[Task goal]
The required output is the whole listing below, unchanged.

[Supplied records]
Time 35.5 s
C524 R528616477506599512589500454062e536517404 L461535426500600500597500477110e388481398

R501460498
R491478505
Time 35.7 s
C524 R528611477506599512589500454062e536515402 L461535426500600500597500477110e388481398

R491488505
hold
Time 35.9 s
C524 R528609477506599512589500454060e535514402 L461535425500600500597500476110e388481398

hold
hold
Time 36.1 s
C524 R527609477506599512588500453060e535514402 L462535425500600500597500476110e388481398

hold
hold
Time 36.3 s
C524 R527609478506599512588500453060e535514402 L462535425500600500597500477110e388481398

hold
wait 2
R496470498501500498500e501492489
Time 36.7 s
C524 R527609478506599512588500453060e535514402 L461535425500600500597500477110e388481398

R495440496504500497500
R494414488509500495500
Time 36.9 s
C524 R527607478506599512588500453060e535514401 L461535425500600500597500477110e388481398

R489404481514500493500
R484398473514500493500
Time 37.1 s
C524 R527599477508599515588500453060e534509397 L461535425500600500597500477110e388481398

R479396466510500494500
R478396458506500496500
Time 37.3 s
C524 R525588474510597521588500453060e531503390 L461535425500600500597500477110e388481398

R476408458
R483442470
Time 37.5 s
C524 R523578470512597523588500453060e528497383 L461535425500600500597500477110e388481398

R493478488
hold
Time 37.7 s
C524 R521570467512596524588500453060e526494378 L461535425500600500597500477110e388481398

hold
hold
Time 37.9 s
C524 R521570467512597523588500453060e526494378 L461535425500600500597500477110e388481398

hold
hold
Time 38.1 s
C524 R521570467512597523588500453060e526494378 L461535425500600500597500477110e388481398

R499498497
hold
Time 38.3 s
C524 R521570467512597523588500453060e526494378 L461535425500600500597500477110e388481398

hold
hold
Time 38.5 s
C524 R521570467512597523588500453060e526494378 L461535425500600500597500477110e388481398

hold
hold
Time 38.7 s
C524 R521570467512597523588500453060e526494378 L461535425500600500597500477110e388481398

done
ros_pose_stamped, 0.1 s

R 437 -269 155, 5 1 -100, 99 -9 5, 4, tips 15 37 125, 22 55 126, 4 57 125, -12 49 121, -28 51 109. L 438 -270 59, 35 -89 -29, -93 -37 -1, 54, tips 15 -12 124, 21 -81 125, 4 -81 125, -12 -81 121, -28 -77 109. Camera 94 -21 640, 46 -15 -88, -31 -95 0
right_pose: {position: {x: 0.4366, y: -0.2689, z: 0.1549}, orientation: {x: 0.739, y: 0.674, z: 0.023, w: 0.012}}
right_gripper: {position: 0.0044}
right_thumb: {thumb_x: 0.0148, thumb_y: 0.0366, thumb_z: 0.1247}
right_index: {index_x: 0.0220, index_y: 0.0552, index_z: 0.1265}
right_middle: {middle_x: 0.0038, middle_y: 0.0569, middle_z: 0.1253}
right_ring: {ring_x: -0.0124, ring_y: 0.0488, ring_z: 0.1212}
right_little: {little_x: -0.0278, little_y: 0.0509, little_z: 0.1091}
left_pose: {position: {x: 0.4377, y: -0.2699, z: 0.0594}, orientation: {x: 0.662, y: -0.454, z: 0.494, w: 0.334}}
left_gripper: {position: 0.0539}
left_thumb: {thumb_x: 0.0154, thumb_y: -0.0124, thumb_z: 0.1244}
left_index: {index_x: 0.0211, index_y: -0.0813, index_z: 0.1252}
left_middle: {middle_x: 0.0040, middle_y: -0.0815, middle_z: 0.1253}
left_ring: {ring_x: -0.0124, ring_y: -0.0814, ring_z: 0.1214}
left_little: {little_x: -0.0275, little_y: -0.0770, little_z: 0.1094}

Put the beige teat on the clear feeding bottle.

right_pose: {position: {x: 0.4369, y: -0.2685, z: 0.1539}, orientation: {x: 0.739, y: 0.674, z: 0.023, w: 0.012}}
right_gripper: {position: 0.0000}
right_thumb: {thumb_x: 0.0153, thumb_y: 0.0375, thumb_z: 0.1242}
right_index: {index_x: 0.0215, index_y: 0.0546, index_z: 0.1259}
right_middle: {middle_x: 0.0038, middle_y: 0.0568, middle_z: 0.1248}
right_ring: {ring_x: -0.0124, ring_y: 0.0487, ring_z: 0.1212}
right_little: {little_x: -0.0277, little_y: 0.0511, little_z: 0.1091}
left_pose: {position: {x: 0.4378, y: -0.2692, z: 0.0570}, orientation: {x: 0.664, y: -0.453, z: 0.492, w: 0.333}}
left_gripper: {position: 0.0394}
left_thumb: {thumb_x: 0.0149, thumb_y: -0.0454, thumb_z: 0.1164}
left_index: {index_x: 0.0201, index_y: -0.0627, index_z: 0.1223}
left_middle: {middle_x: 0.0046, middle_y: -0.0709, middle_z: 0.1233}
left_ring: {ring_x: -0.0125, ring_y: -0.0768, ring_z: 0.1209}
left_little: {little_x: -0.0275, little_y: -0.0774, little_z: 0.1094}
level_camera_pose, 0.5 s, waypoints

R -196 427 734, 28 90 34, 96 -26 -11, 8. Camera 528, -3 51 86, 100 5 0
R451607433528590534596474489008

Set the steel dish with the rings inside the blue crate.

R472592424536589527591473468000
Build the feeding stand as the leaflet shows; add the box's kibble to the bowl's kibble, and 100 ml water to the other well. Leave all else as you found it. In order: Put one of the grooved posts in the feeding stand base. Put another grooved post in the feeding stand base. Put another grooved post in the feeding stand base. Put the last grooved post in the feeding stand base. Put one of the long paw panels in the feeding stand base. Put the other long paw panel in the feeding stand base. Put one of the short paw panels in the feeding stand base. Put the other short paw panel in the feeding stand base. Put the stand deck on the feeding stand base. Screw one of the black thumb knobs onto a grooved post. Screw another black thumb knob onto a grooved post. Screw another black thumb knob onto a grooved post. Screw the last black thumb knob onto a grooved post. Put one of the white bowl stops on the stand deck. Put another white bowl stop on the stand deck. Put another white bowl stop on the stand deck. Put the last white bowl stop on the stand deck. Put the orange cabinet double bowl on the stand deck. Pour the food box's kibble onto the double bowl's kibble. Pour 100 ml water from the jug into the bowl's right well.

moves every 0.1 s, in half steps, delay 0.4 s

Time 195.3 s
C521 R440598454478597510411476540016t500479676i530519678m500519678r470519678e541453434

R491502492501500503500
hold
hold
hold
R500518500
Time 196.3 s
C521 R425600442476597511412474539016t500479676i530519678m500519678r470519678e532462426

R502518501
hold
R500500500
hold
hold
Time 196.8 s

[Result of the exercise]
Time 35.5 s
C524 R528616477506599512589500454062e536517404 L461535426500600500597500477110e388481398

R501460498
R491478505
Time 35.7 s
C524 R528611477506599512589500454062e536515402 L461535426500600500597500477110e388481398

R491488505
hold
Time 35.9 s
C524 R528609477506599512589500454060e535514402 L461535425500600500597500476110e388481398

hold
hold
Time 36.1 s
C524 R527609477506599512588500453060e535514402 L462535425500600500597500476110e388481398

hold
hold
Time 36.3 s
C524 R527609478506599512588500453060e535514402 L462535425500600500597500477110e388481398

hold
wait 2
R496470498501500498500e501492489
Time 36.7 s
C524 R527609478506599512588500453060e535514402 L461535425500600500597500477110e388481398

R495440496504500497500
R494414488509500495500
Time 36.9 s
C524 R527607478506599512588500453060e535514401 L461535425500600500597500477110e388481398

R489404481514500493500
R484398473514500493500
Time 37.1 s
C524 R527599477508599515588500453060e534509397 L461535425500600500597500477110e388481398

R479396466510500494500
R478396458506500496500
Time 37.3 s
C524 R525588474510597521588500453060e531503390 L461535425500600500597500477110e388481398

R476408458
R483442470
Time 37.5 s
C524 R523578470512597523588500453060e528497383 L461535425500600500597500477110e388481398

R493478488
hold
Time 37.7 s
C524 R521570467512596524588500453060e526494378 L461535425500600500597500477110e388481398

hold
hold
Time 37.9 s
C524 R521570467512597523588500453060e526494378 L461535425500600500597500477110e388481398

hold
hold
Time 38.1 s
C524 R521570467512597523588500453060e526494378 L461535425500600500597500477110e388481398

R499498497
hold
Time 38.3 s
C524 R521570467512597523588500453060e526494378 L461535425500600500597500477110e388481398

hold
hold
Time 38.5 s
C524 R521570467512597523588500453060e526494378 L461535425500600500597500477110e388481398

hold
hold
Time 38.7 s
C524 R521570467512597523588500453060e526494378 L461535425500600500597500477110e388481398

done
ros_pose_stamped, 0.1 s

R 437 -269 155, 5 1 -100, 99 -9 5, 4, tips 15 37 125, 22 55 126, 4 57 125, -12 49 121, -28 51 109. L 438 -270 59, 35 -89 -29, -93 -37 -1, 54, tips 15 -12 124, 21 -81 125, 4 -81 125, -12 -81 121, -28 -77 109. Camera 94 -21 640, 46 -15 -88, -31 -95 0
right_pose: {position: {x: 0.4366, y: -0.2689, z: 0.1549}, orientation: {x: 0.739, y: 0.674, z: 0.023, w: 0.012}}
right_gripper: {position: 0.0044}
right_thumb: {thumb_x: 0.0148, thumb_y: 0.0366, thumb_z: 0.1247}
right_index: {index_x: 0.0220, index_y: 0.0552, index_z: 0.1265}
right_middle: {middle_x: 0.0038, middle_y: 0.0569, middle_z: 0.1253}
right_ring: {ring_x: -0.0124, ring_y: 0.0488, ring_z: 0.1212}
right_little: {little_x: -0.0278, little_y: 0.0509, little_z: 0.1091}
left_pose: {position: {x: 0.4377, y: -0.2699, z: 0.0594}, orientation: {x: 0.662, y: -0.454, z: 0.494, w: 0.334}}
left_gripper: {position: 0.0539}
left_thumb: {thumb_x: 0.0154, thumb_y: -0.0124, thumb_z: 0.1244}
left_index: {index_x: 0.0211, index_y: -0.0813, index_z: 0.1252}
left_middle: {middle_x: 0.0040, middle_y: -0.0815, middle_z: 0.1253}
left_ring: {ring_x: -0.0124, ring_y: -0.0814, ring_z: 0.1214}
left_little: {little_x: -0.0275, little_y: -0.0770, little_z: 0.1094}

Put the beige teat on the clear feeding bottle.

right_pose: {position: {x: 0.4369, y: -0.2685, z: 0.1539}, orientation: {x: 0.739, y: 0.674, z: 0.023, w: 0.012}}
right_gripper: {position: 0.0000}
right_thumb: {thumb_x: 0.0153, thumb_y: 0.0375, thumb_z: 0.1242}
right_index: {index_x: 0.0215, index_y: 0.0546, index_z: 0.1259}
right_middle: {middle_x: 0.0038, middle_y: 0.0568, middle_z: 0.1248}
right_ring: {ring_x: -0.0124, ring_y: 0.0487, ring_z: 0.1212}
right_little: {little_x: -0.0277, little_y: 0.0511, little_z: 0.1091}
left_pose: {position: {x: 0.4378, y: -0.2692, z: 0.0570}, orientation: {x: 0.664, y: -0.453, z: 0.492, w: 0.333}}
left_gripper: {position: 0.0394}
left_thumb: {thumb_x: 0.0149, thumb_y: -0.0454, thumb_z: 0.1164}
left_index: {index_x: 0.0201, index_y: -0.0627, index_z: 0.1223}
left_middle: {middle_x: 0.0046, middle_y: -0.0709, middle_z: 0.1233}
left_ring: {ring_x: -0.0125, ring_y: -0.0768, ring_z: 0.1209}
left_little: {little_x: -0.0275, little_y: -0.0774, little_z: 0.1094}
level_camera_pose, 0.5 s, waypoints

R -196 427 734, 28 90 34, 96 -26 -11, 8. Camera 528, -3 51 86, 100 5 0
R451607433528590534596474489008

Set the steel dish with the rings inside the blue crate.

R472592424536589527591473468000
Build the feeding stand as the leaflet shows; add the box's kibble to the bowl's kibble, and 100 ml water to the other well. Leave all else as you found it. In order: Put one of the grooved posts in the feeding stand base. Put another grooved post in the feeding stand base. Put another grooved post in the feeding stand base. Put the last grooved post in the feeding stand base. Put one of the long paw panels in the feeding stand base. Put the other long paw panel in the feeding stand base. Put one of the short paw panels in the feeding stand base. Put the other short paw panel in the feeding stand base. Put the stand deck on the feeding stand base. Screw one of the black thumb knobs onto a grooved post. Screw another black thumb knob onto a grooved post. Screw another black thumb knob onto a grooved post. Screw the last black thumb knob onto a grooved post. Put one of the white bowl stops on the stand deck. Put another white bowl stop on the stand deck. Put another white bowl stop on the stand deck. Put the last white bowl stop on the stand deck. Put the orange cabinet double bowl on the stand deck. Pour the food box's kibble onto the double bowl's kibble. Pour 100 ml water from the jug into the bowl's right well.

moves every 0.1 s, in half steps, delay 0.4 s

Time 195.3 s
C521 R440598454478597510411476540016t500479676i530519678m500519678r470519678e541453434

R491502492501500503500
hold
hold
hold
R500518500
Time 196.3 s
C521 R425600442476597511412474539016t500479676i530519678m500519678r470519678e532462426

R502518501
hold
R500500500
hold
hold
Time 196.8 s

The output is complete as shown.